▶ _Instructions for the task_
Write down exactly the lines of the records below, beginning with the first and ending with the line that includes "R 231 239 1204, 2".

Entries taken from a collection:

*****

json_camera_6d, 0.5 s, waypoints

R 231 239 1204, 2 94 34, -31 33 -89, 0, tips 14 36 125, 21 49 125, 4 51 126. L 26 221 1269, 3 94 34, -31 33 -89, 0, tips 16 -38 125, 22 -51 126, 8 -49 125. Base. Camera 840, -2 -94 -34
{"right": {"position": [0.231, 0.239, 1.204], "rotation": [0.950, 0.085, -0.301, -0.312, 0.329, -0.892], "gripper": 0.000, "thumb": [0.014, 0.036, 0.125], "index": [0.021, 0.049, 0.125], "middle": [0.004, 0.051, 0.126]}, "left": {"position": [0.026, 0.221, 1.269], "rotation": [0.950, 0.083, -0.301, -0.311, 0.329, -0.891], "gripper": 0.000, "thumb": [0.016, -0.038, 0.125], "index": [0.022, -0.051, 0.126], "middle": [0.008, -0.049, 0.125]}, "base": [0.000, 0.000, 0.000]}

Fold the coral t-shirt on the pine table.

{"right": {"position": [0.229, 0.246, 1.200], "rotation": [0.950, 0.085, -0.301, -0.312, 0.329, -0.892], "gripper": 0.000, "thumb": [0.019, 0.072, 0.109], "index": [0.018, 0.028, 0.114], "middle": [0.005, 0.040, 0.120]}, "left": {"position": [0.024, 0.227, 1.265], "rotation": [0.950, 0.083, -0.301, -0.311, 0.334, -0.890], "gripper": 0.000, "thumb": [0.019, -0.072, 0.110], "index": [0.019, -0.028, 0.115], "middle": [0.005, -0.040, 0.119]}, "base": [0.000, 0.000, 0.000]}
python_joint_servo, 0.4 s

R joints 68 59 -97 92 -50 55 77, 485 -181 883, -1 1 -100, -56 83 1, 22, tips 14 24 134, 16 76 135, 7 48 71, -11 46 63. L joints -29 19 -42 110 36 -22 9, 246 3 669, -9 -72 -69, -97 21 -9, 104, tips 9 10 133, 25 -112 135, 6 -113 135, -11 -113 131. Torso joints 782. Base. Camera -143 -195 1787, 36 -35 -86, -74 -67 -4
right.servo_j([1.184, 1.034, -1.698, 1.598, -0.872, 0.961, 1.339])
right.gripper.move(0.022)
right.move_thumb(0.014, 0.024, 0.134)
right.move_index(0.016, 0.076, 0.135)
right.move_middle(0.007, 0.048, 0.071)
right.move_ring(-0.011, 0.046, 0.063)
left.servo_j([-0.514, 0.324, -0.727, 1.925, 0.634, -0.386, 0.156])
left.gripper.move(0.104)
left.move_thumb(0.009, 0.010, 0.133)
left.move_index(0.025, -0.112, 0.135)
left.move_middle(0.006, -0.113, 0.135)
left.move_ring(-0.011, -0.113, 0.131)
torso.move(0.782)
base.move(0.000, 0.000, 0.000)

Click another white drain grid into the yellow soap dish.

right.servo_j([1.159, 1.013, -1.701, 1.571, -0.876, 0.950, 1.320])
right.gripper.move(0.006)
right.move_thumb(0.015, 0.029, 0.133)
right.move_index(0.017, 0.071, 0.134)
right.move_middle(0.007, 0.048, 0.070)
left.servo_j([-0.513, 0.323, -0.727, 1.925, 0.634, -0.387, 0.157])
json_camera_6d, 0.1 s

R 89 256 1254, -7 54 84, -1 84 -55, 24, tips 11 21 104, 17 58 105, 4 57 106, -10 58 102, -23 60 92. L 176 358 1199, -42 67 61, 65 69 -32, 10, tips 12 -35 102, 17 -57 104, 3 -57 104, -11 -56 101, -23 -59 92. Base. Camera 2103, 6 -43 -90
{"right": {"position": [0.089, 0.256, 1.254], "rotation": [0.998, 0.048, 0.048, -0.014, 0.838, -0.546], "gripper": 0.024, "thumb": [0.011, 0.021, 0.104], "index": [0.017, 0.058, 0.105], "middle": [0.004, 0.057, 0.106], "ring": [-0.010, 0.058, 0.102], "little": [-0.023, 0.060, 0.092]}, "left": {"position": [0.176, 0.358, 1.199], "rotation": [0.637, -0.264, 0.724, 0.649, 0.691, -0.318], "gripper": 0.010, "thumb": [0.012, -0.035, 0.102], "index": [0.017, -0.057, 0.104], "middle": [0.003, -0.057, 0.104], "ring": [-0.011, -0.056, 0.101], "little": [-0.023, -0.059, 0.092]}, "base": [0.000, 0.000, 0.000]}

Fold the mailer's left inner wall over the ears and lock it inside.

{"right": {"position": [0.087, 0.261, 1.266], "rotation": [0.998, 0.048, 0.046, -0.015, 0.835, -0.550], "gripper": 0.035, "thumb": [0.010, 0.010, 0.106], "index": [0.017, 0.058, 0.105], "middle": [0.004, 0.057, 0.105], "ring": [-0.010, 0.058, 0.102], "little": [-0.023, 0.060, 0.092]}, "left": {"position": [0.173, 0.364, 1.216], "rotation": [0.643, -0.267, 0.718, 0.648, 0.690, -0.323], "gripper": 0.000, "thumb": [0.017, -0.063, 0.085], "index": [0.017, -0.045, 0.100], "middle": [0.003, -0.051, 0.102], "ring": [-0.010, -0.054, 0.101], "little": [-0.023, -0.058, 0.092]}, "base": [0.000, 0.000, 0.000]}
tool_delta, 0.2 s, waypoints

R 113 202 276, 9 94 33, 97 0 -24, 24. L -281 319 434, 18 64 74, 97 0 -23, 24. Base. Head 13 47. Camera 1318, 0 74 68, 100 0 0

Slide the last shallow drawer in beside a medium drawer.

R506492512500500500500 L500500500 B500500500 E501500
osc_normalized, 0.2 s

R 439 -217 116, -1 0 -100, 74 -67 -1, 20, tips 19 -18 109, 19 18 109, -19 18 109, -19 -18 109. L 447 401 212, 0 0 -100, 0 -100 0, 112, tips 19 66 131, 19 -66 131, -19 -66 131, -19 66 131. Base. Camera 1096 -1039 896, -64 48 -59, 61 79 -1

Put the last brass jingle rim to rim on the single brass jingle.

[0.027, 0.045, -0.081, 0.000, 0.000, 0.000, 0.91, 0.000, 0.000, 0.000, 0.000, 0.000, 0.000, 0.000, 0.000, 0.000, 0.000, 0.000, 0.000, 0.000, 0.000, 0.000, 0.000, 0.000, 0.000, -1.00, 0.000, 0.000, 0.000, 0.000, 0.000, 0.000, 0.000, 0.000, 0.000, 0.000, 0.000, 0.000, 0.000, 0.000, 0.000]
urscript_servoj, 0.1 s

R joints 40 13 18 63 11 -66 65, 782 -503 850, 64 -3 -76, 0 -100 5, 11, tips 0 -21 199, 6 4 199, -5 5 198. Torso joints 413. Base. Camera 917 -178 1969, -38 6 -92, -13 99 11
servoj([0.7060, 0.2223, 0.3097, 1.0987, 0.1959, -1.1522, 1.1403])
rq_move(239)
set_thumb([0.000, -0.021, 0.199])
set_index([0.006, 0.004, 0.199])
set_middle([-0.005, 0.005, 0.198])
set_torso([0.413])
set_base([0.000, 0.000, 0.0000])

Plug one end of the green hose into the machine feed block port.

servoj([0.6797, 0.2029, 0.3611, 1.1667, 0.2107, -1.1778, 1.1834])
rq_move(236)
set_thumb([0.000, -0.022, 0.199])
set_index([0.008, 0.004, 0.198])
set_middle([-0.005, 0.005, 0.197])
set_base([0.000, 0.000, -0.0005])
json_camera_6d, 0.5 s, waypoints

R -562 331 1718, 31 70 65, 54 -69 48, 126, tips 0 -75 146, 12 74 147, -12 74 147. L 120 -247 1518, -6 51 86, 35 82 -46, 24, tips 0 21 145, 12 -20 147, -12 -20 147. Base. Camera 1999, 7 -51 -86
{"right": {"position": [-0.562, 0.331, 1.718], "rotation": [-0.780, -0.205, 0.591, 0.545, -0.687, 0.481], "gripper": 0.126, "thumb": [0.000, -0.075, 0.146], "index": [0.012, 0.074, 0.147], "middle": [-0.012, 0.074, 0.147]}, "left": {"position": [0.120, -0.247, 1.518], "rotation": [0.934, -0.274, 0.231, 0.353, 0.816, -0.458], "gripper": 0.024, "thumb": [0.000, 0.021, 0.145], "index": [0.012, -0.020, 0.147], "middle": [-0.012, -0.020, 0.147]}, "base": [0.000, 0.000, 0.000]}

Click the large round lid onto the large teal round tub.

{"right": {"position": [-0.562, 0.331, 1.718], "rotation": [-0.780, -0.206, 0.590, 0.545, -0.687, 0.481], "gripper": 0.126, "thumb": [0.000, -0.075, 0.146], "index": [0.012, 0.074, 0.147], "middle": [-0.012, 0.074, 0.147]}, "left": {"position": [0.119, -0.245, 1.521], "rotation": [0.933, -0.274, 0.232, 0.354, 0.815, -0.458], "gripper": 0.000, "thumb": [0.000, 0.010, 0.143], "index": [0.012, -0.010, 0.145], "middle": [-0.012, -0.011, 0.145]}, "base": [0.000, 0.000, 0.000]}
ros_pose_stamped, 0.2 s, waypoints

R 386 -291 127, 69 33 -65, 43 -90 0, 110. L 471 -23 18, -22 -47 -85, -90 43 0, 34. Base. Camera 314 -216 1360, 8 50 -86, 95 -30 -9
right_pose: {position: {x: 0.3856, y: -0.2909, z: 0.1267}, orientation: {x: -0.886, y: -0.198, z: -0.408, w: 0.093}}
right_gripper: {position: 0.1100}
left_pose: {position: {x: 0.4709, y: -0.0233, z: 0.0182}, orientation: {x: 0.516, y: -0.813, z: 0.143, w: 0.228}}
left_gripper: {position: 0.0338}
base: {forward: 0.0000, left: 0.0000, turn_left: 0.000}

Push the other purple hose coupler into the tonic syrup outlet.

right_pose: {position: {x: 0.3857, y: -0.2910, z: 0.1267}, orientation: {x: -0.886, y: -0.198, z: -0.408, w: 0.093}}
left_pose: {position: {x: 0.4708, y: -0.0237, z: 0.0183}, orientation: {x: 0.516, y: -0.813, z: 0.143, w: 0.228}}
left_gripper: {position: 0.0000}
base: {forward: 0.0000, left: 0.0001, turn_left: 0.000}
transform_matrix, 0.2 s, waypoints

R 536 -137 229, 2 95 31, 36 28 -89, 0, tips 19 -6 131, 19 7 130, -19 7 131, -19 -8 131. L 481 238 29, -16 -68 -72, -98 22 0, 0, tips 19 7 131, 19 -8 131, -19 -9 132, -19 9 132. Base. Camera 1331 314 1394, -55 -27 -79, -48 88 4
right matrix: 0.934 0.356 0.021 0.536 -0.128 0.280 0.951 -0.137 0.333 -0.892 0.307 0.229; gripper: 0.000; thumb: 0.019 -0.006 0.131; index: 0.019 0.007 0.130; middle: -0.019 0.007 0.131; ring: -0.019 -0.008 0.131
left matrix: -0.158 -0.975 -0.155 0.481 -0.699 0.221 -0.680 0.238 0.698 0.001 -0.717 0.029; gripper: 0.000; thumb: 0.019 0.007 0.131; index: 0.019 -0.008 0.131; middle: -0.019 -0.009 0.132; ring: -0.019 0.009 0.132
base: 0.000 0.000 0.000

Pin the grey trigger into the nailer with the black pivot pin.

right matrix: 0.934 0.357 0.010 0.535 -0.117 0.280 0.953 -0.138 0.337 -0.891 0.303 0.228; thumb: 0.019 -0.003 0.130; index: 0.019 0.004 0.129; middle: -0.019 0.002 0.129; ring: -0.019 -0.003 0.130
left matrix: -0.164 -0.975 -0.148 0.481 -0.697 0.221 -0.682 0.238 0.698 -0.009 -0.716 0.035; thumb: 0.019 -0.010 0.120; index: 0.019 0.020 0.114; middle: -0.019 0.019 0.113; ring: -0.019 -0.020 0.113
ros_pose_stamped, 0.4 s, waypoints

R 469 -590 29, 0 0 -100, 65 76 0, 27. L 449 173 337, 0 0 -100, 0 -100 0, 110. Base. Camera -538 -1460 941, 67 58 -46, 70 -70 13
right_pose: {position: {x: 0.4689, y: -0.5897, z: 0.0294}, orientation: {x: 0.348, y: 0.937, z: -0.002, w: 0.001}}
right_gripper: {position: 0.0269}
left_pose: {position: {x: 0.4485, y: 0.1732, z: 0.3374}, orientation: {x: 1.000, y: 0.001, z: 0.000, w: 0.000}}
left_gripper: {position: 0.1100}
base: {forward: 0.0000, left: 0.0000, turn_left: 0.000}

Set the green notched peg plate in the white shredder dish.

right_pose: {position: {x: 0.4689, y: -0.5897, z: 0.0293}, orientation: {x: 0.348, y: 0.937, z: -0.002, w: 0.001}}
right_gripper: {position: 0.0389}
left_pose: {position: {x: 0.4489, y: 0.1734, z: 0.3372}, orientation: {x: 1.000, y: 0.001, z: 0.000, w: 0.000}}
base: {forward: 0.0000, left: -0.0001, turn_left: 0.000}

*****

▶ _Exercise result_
json_camera_6d, 0.5 s, waypoints

R 231 239 1204, 2 94 34, -31 33 -89, 0, tips 14 36 125, 21 49 125, 4 51 126. L 26 221 1269, 3 94 34, -31 33 -89, 0, tips 16 -38 125, 22 -51 126, 8 -49 125. Base. Camera 840, -2 -94 -34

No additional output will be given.